Qualitative Results & Advanced Applications
- Dynamic Object Generation: MosaicMem successfully generates prompt-driven dynamic objects (e.g., a knight riding a horse), while explicit baselines produce static scenes (see Fig. 4).
- Long-Horizon Navigation: Enables generation of 2-minute coherent videos with consistent revisits, significantly outperforming implicit baselines which suffer from drift and artifact accumulation (see Fig. 6).
- Memory Manipulation & Scene Editing: By manipulating the 3D locations of stored patches, MosaicMem enables scene stitching (e.g., connecting medieval and modern environments) and creative edits like creating "Inception"-style inverted scenes (see Fig. 7).
- Autoregressive Generation (Mosaic Forcing): Distilled into a causal model, it achieves 16 FPS generation. It outperforms other AR systems (RELIC, Matrix-Game) in quality and consistency, especially under large camera motions (see Table 2, Fig. 8).
Table 2: Quantitative comparison on autoregressive video generation (Mosaic Forcing).
| Method | Quality Score (↑) | Consistency (↑) | Camera Control |
|---|---|---|---|
| Total | Subject Consist | Bg Consist | |
| Matrix-Game | 75.11 | 82.40 | 87.92 |
| RELIC | 79.08 | 86.21 | 91.08 |
| MosaicMem-WRoPE | 77.81 | 85.03 | 90.41 |
| MosaicMem (full) | 81.11 | 88.32 | 93.40 |
Theoretical and Practical Implications
- Theoretical: Proposes a principled hybrid framework that bridges the gap between geometry-heavy and learning-heavy approaches to spatial memory in generative world models. The patch-based unit offers a new granularity for memory representation.
- Practical: Unlocks a suite of controllable video generation capabilities essential for building interactive world simulators:
- Precise Camera Control: Critical for applications like virtual cinematography, robotics simulation, and VR/AR content creation.
- Long-Term Consistency: Enables the creation of explorable, persistent digital environments.
- Direct Scene Editing: Provides an intuitive interface for content creators to manipulate scenes geometrically.
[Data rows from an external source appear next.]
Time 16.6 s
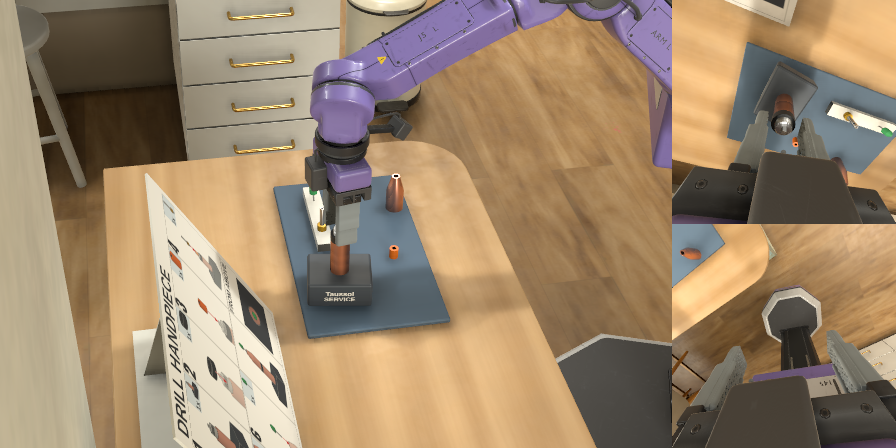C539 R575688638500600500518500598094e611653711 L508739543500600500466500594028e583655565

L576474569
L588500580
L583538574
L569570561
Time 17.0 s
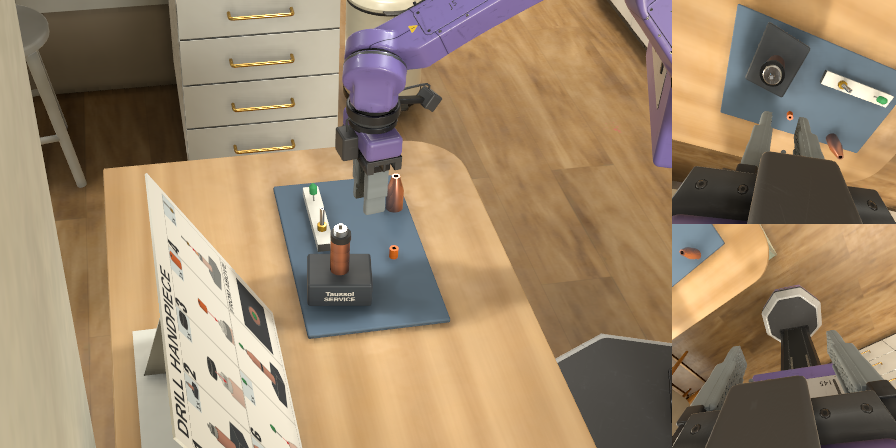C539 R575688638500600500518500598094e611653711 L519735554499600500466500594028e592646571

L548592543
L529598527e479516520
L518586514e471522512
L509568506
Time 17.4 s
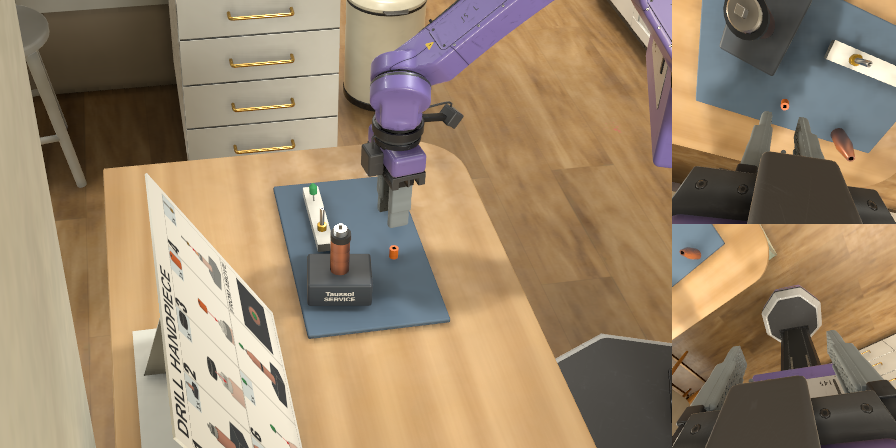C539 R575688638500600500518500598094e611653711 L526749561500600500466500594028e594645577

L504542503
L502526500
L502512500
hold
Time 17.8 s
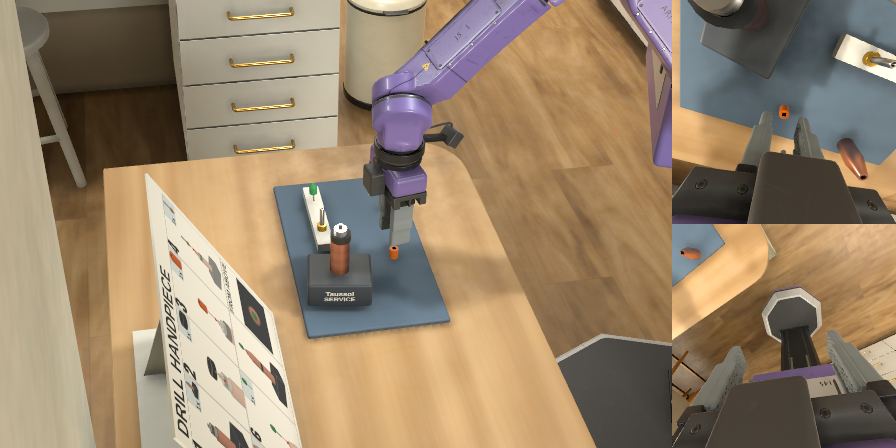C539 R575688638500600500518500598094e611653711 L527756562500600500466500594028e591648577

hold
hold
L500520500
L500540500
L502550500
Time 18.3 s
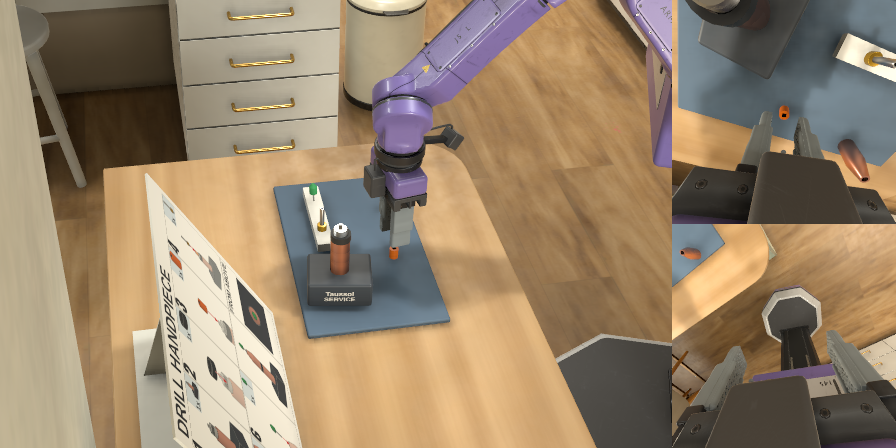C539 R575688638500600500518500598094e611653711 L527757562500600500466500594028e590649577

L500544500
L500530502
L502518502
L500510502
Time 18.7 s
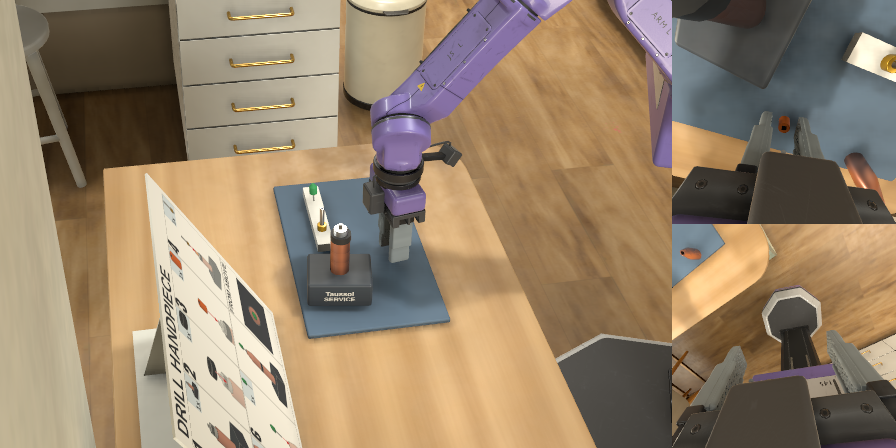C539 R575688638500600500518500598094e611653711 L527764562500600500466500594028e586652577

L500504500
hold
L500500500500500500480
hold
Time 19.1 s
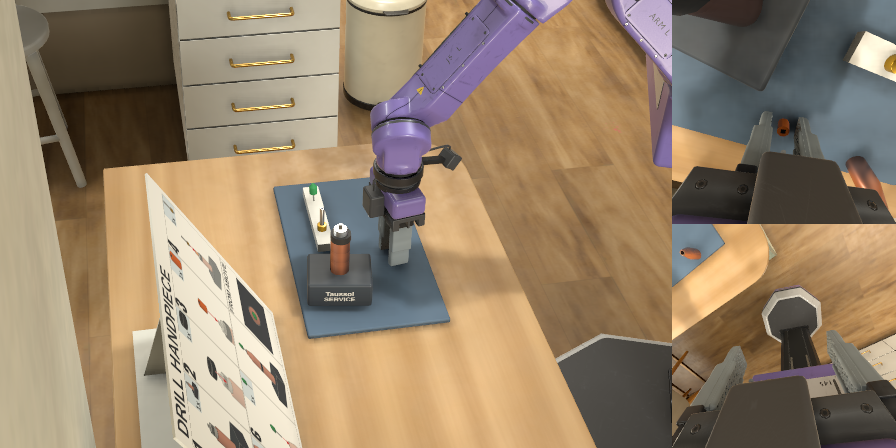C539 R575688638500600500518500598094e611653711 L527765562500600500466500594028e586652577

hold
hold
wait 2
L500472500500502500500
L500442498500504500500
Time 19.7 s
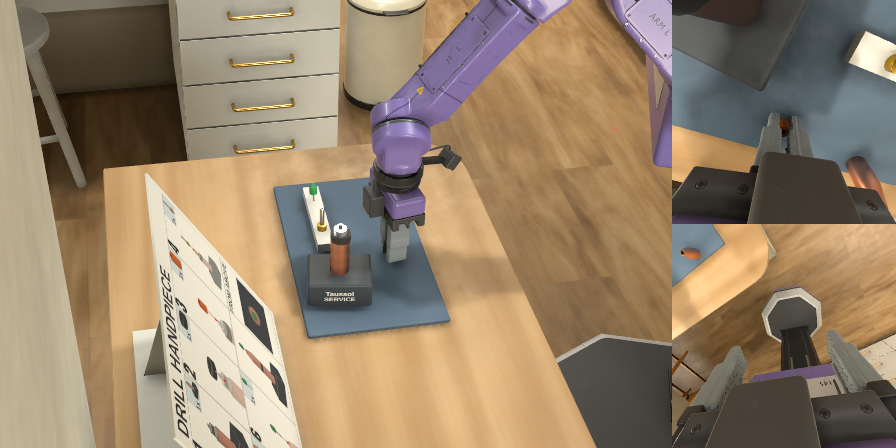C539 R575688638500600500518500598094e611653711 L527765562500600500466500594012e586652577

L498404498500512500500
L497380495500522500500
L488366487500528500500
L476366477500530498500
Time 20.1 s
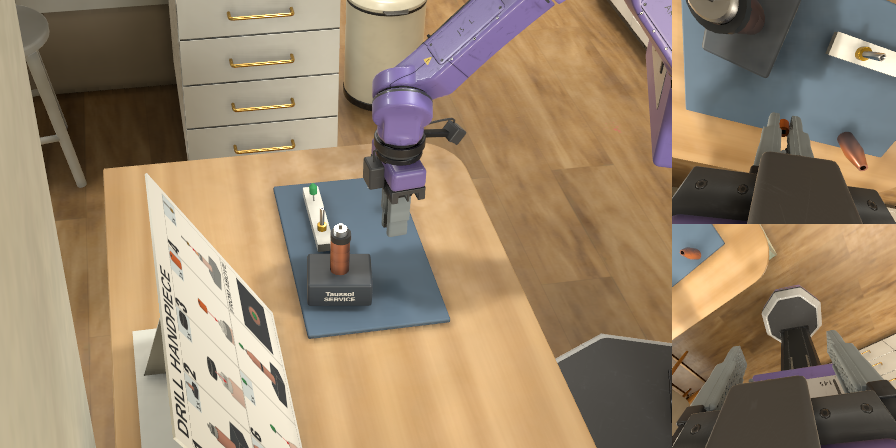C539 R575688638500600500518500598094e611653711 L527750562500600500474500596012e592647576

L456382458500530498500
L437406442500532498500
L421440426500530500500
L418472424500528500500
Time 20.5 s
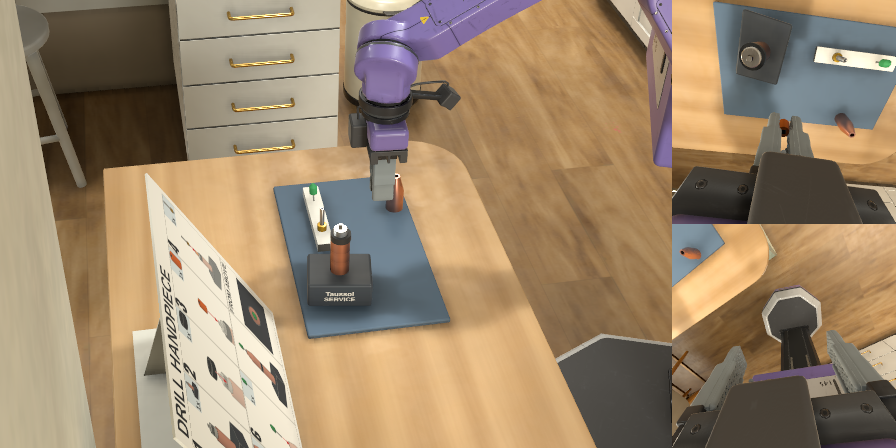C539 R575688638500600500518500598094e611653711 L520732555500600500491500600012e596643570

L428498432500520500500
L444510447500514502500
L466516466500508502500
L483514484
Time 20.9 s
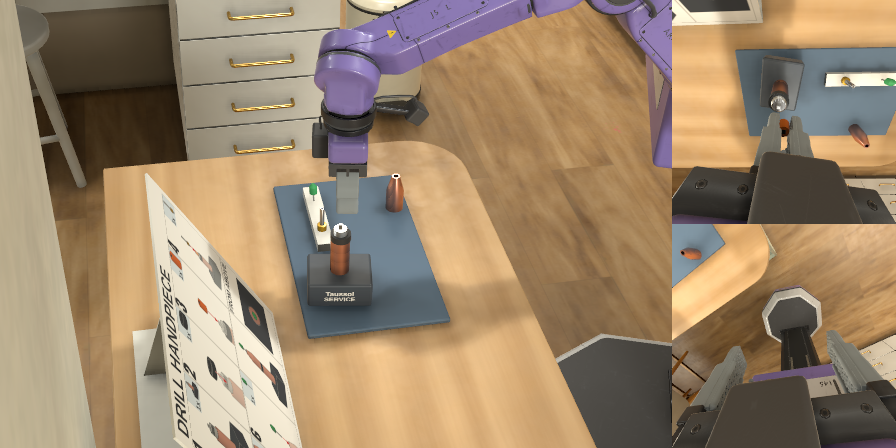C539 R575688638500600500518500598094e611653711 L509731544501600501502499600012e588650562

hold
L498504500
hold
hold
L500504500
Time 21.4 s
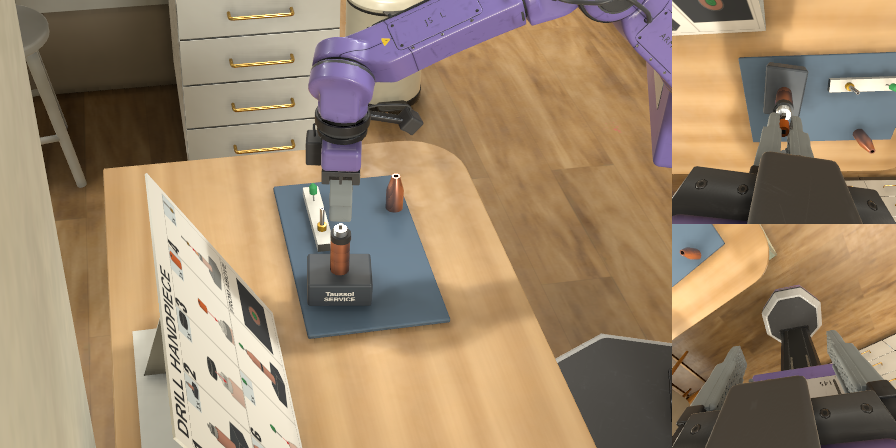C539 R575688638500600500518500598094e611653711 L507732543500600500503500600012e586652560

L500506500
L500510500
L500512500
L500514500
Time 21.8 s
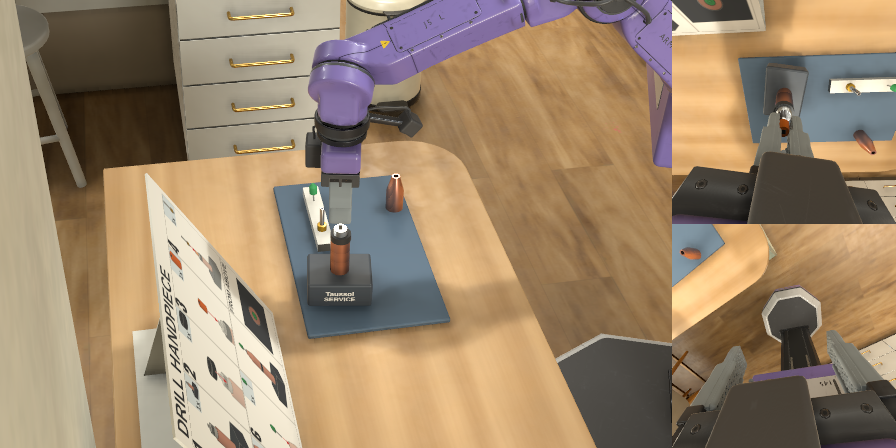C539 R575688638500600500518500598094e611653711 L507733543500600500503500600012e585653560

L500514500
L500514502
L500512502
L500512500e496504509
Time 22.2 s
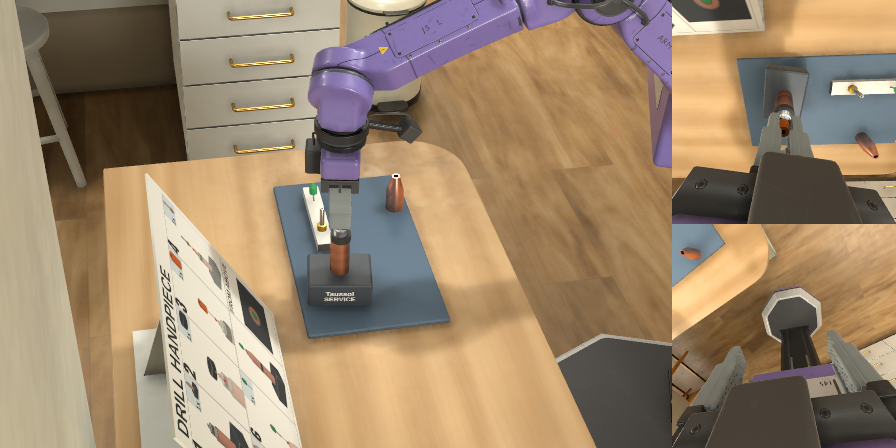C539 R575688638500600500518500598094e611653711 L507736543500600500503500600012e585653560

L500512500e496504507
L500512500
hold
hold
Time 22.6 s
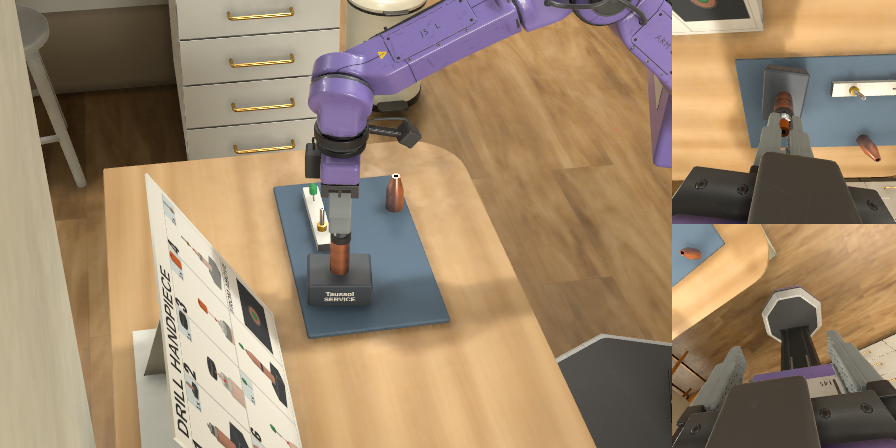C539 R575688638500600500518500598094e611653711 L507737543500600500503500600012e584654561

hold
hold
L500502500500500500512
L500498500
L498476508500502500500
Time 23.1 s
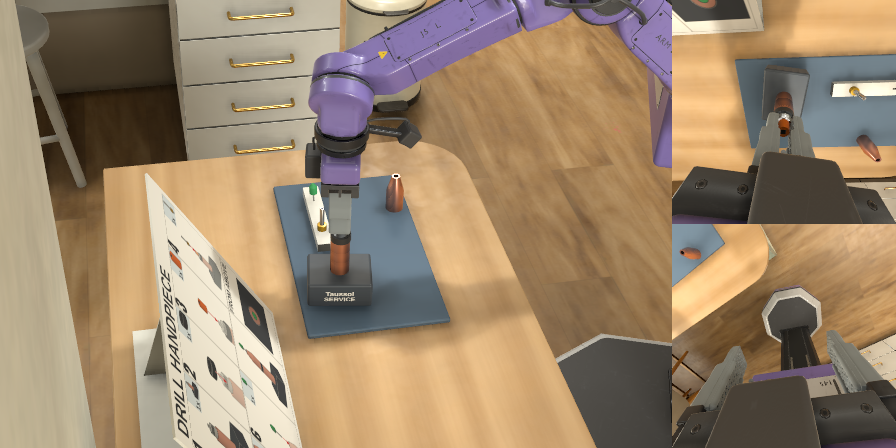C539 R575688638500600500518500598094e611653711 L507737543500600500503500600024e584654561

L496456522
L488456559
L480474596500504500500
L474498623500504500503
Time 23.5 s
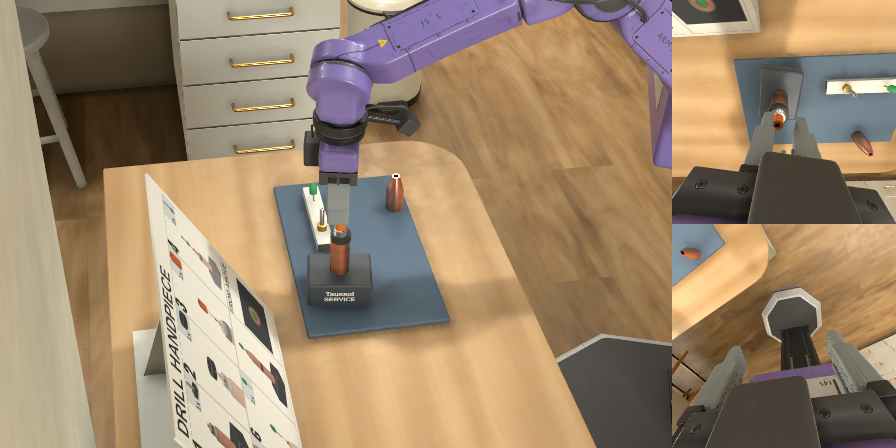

- Efficient Long-Form Generation: The autoregressive variant (Mosaic Forcing) makes real-time, long-horizon simulation feasible.
Conclusion
MosaicMem presents a hybrid spatial memory paradigm that effectively combines the strengths of explicit and implicit approaches. By lifting patches into 3D for localization and using attention-based conditioning for synthesis, it achieves superior camera control, dynamic scene generation, and long-term consistency. Integrated with PRoPE and evaluated on a new revisit-focused benchmark, MosaicMem advances the state of controllable video world models, enabling minute-level navigation, memory editing, and autoregressive generation. Future work may explore more efficient patch storage/retrieval and integration with planning algorithms for agent training.